TaskMgmtView Installation

  Unpack the view.tar.gz by 
	gzip -d < view.tar.gz | tar xvf -
  It will create a directory TaskMgmtView which contains the java
  source code for the task management monitor program TaskMgmtView.
  You may want to look over Config.java file to properly set the
  PATH to invoke condor programs according to your condor release
  installation (e.g., PATH can be set to /usr/local/condor/bin)
  To compile the program, download the updated JDK (at least JDK
  1.1) from Sun website, install it and do
	cd TaskMgmtView/
	javac *.java
  Then you can run it by
	java TaskMgmtView [ -d DOMAIN_NAME ] 
  DOMAIN_NAME is in the format of eng.ohio-state.edu and should
  be set to the domain of your condor machines. Current version
  of TaskMgmtView only supports a single domain Condor pool.
  It is recommended that TaskMgmtView be run from a machine not 
  in Condor pool, since it may take up significant 
  amount of CPU time. Running it on high-end PC usually yields
  excellent result. When TaskMgmtView starts up, you will need
  to modify the monitor port no from 60002 to 60006 and the
  monitor machine name to any machine with condor daemons up
  and running.
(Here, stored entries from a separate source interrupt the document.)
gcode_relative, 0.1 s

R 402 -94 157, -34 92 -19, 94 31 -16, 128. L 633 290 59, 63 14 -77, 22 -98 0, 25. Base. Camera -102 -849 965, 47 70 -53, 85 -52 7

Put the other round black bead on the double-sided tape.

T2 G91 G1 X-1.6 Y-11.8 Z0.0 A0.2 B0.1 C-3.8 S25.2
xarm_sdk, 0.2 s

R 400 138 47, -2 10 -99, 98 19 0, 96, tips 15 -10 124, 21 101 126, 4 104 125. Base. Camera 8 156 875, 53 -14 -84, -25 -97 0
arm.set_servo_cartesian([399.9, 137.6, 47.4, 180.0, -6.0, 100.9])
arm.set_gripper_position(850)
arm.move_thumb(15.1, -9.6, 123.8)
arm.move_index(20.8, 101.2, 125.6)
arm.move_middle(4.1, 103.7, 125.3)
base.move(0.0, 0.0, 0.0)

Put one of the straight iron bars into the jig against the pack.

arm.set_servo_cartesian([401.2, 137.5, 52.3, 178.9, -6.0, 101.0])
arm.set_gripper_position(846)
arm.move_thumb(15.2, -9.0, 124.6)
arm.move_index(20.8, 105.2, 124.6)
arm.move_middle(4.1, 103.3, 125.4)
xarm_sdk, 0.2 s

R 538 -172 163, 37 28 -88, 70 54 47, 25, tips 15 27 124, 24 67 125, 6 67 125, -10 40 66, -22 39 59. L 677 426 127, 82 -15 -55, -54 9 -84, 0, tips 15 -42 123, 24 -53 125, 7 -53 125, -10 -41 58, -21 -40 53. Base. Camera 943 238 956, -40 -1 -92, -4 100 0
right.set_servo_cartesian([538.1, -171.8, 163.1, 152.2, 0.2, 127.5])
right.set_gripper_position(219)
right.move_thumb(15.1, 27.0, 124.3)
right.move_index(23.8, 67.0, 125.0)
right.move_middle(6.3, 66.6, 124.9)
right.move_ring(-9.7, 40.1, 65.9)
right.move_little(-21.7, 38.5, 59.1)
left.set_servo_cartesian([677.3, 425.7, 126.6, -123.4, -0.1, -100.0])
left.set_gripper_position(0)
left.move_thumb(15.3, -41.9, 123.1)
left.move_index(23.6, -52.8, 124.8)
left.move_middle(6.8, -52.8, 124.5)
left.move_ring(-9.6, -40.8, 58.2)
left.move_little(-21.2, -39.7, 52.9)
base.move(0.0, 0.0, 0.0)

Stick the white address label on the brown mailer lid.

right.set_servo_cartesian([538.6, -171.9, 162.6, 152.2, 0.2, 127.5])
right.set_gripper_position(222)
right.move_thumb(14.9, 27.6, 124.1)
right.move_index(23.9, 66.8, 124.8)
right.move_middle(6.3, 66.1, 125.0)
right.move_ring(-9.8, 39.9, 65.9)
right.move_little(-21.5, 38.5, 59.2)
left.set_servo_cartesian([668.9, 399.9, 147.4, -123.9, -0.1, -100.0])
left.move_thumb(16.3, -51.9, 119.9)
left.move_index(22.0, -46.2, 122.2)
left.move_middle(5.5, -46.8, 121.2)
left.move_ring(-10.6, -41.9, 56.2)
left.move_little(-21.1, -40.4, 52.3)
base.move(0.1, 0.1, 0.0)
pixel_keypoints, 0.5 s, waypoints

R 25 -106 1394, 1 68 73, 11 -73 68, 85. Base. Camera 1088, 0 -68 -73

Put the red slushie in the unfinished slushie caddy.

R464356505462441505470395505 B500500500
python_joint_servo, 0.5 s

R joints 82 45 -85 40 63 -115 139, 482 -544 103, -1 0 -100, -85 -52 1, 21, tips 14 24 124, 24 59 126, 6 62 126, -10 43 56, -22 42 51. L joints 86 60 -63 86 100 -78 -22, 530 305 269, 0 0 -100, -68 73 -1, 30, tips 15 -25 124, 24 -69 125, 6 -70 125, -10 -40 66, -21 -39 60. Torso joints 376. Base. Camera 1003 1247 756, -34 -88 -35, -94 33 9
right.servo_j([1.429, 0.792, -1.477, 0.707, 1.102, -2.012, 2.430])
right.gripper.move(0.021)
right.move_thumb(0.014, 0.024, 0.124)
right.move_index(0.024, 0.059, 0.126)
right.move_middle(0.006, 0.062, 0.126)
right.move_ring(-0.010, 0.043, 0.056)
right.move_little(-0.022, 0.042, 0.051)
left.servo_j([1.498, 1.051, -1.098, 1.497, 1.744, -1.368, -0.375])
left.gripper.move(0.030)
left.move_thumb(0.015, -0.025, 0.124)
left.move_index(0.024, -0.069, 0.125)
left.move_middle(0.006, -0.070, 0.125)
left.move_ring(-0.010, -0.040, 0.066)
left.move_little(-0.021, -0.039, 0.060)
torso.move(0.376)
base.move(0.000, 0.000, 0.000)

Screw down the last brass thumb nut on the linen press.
Note that TaskMgmtView has not been fully
  tested in this release and may have some bugs.

Useful condor programs (For more information, consult the manual please):

  1. dcondor_status, gives one-line summary for every machine active
     in the pool.
  2. dcondor_q, check local job queue.
  3. dcondor_globalq, check global job queues.
  4. dcondor_history, check local history jobs (jobs completed).
  5. dcondor_globalh, check global history jobs. Note that this 
     implementation of globalh reads history files directly
     from ~condor/MACHINE_NAME/spool/history. Thus it can only
     be used with NFS properly installed and the Condor environments
     correctly configured following the instructions above.
  6. dcondor_summary, gives you brief summary on Condor jobs.
  7. dcondor_reconfig_schedd, send RECONFIG command to schedd so
     that it can re-read dcondor_config file. Useful when you finish
     modifying the configuration file and want it to be effective
     immediately.
  8. dcondor_on and dcondor_off, turn Condor on/off.